JC leaned back and wrapped his ugly face in his fearsome but unconvincing grin. He looked triumphantly around the table. “They’re bluffing! The odds are only one in a thousand that Galactic really has found a killer world. What better way to chase others away than to post a yellow flag? They can change it to green as soon as they decide the rewards are worth the staking fee. They’re probably down there now, working away like busy beavers. Maybe they do this all the time, but nobody has chanced along to catch them at it.”

Now he wasn’t talking of braving a killer world, he was talking of challenging Galactic as well, and perhaps even ISLA.

Jordan opened her mouth and then closed it without speaking. She seemed absurdly outmatched in a shouting match with JC. He was almost forty years older and at least fifty kilos heavier. Seth suspected he had chosen her for the job precisely because she was unassertive and avoided confrontations. That did not mean she would let herself be bullied into a wrong decision, though.

Jason Christopher Lecanard had first gone into the Big Nothing at twenty-four, the same age Seth was now, on a Bonanza expedition—Bonanza being a major company, one of Galactic’s rivals—but he’d signed on as an IT engineer, nothing risky like prospector. Back then even large companies had rewarded crews with royalty interests, and that expedition had struck it rich by staking Nirvana, in the Aquila Sector. Nirvana biology had poured out a torrent of novel antivirals and antibiotics over the next ten years. While JC’s share had no doubt been a minute percentage, the payoff had been huge. He’d invested his wealth in other ventures, eventually buying into a middle-sized exploration company, and there his luck had held again, with the discovery of the algal textile that had later been synthesized and sold as starsilk.

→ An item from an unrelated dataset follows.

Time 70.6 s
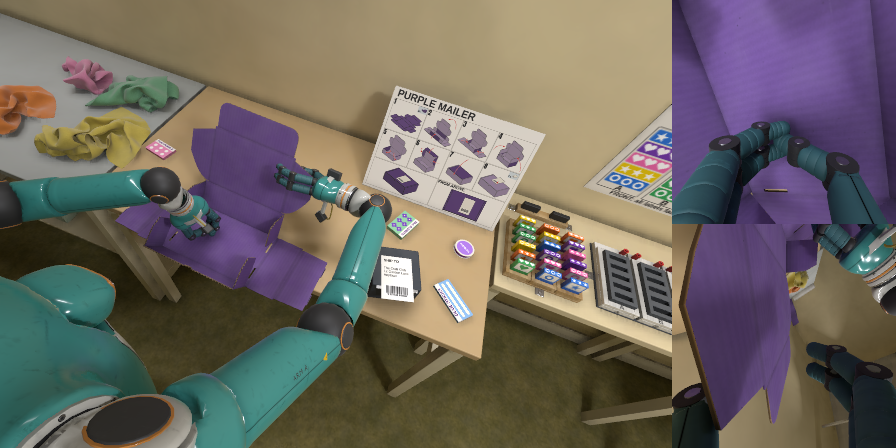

Two years ago he had founded Mighty Mite Ltd. and started rounding up investors to help him go wildcatting for himself. Those tightwad money-men would have insisted he put both his own life and fortune on the line too. A billion dollars barely showed in the cost of a starship, and the belief among the crew was that JC was betting the farm, risking every cent he had, on Golden Hind and Cacafuego. If it failed, he would be as penniless as Seth.

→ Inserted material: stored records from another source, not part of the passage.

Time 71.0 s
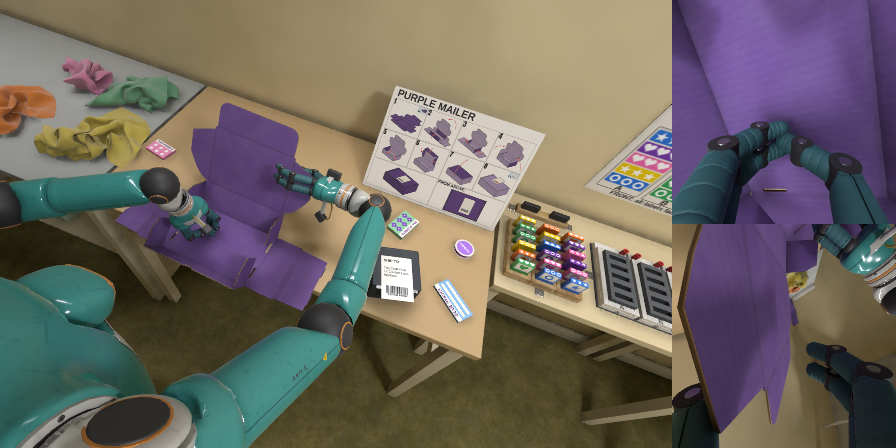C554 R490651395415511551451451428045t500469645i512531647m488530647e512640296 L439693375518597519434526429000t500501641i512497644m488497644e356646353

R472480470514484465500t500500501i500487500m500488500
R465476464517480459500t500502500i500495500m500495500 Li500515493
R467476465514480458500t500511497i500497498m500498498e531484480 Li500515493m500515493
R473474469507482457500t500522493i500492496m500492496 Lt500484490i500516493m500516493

“Does a yellow flag have legal status as a prohibition?” he growled. He was asking Control, while looking thoughtfully at Seth.

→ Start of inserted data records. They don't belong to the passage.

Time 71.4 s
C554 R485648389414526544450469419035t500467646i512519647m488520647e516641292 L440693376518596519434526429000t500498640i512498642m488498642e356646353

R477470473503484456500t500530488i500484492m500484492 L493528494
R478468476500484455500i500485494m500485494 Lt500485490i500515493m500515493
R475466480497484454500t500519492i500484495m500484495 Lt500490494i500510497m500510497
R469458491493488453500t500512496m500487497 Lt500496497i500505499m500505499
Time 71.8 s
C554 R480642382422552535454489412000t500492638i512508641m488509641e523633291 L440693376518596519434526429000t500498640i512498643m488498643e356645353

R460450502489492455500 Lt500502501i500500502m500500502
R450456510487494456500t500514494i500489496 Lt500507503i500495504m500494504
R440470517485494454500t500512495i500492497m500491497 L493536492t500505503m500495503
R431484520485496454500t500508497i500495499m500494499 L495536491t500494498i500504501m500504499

—No, Commodore. But it is a serious caution.

Hanna said, “Control, what will ISLA say if we ignore the beacon?” There spoke red hair and Irish ancestry. Hanna stood up to JC better than the captain did.

Computers would not speculate. —It would largely depend on the results, First. If the Authority judges that you put lives at risk, then you and the captain might lose your licenses, and face other penalties.

JC didn’t like that. He regarded laws as war games for lawyers. “We don’t know if they’re still there. Even if they are, they don’t need to know about us.” He laid a hairy hand on the table. “Control, turn off all external transmissions, acknowledge no signals until further notice.”

—Orders in violation of ISLA regulations require confirmation by a licensed officer.

“Flaming shit!” JC muttered, almost but not quite under his breath.

“I’m not convinced we need to go that far,” Jordan said.

“Me neither,” said Hanna, more forcefully.

So here it came, seconds out of the ring, the sponsor versus the executive officers. Seth was careful to keep a poker face as he waited to see what happened next. Reese and Maria were doing the same, and the room was silent as vacuum.

Without question, Jordan commanded the ship. If she refused to knuckle under to JC’s bullying, he would be powerless to overrule her. Control and the rest of the crew would back her up. On the other hand, JC represented the owners, and was expedition leader. When they got home he could destroy Jordan’s career, probably ruin her with a civil suit. But now he leaned back and smiled with feline confidence, veteran of a million boardroom battles.